The next piece of paper was very nearly tha
t thin, and Ghean’s fingers slipped on it, crumbling an edge to dust. She’d hardly been reading the pages as she turned them, and gave the piece under her hand a startled glance.
My darling Ghean,
For a few seconds Ghean couldn’t read beyond the first words, written in her mother’s delicate hand, in her native tongue of Atlantean.
My darling Ghean,
I realize the chances of you finding this are so slim as to be nonexistant. Still, I write these words in the hopes that this letter will somehow survive the centuries and end up in your hands.
Your Methos saved my life. I find this ironic, as only weeks before I had chosen to make him and his kind my life’s study. Had he not saved me when Atlantis fell, that study would have died with me, and the Watchers would not exist. Because he did, I have this final chance to communicate with you, through the barrier of time.

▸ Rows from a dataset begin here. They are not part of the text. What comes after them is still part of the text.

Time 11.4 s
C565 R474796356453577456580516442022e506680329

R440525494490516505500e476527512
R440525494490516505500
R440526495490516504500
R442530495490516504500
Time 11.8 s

He said that you died in the first moments of the panic. I have no reason to doubt him, other than the hopes of an aging mother. I know that you are, as he is, Immortal, or have that potential within you. It is a comfort to me to imagine that you somehow survived the destruction of Atlantis and live on, last child of our House.
Sheer willpower prevented Ghean from crumbling the paper to dust. Her hands trembling, she stared down at the words. I know that you are Immortal. She was betrayed on all sides. Shaking, she took her hand away from the paper, to prevent herself from clenching her fist and taking her mother’s last words to her away. In time, she was able to go on.

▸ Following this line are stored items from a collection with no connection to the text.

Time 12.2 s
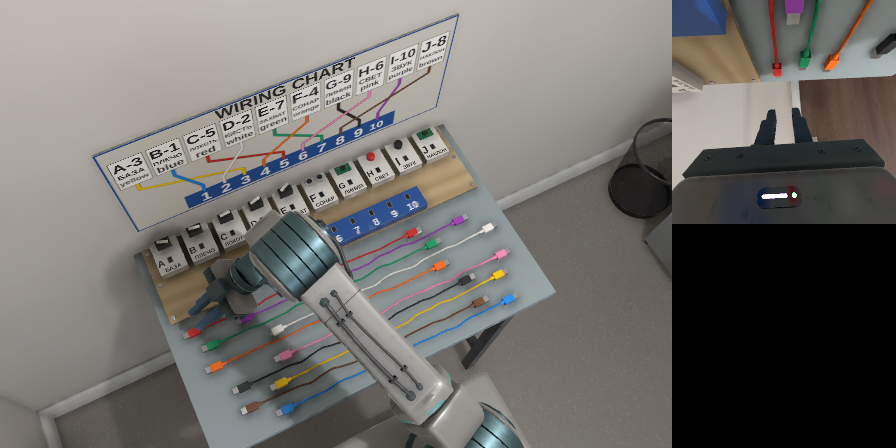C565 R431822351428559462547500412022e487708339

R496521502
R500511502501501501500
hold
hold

I do not know when you will find this letter. I do not know what the world will be like, how much it will have changed, where the Watchers archives might be.
If you have found this at all, it is likely you have found the Watchers themselves. I chose the symbol of House Aries as the marker for the Watchers before Atlantis fell; now I am glad I did so, for it is a sign you should be able to recognize, no matter how many years pass.
I have taught many of my followers — the Watchers — Atlantis’ tongue and written language, for it is more elegant than any other writing yet known. I can only imagine what language this letter might have been translated in to by the time you find it. I only hope that in whatever form, it survives the years, and that you, too, have somehow survived, and will be able to read this.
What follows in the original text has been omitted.